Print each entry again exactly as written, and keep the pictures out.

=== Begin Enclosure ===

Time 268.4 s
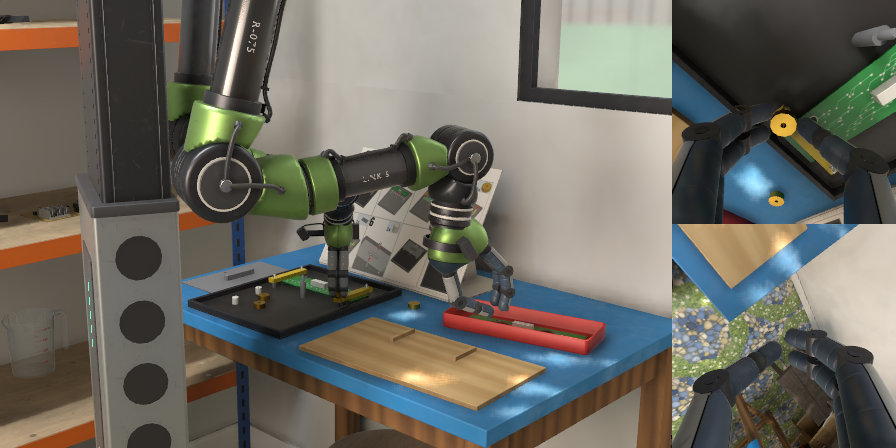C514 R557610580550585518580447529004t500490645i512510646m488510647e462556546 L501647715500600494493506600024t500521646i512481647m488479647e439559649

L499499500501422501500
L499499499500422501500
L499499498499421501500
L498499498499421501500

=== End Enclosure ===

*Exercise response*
Time 268.4 s
C514 R557610580550585518580447529004t500490645i512510646m488510647e462556546 L501647715500600494493506600024t500521646i512481647m488479647e439559649

L499499500501422501500
L499499499500422501500
L499499498499421501500
L498499498499421501500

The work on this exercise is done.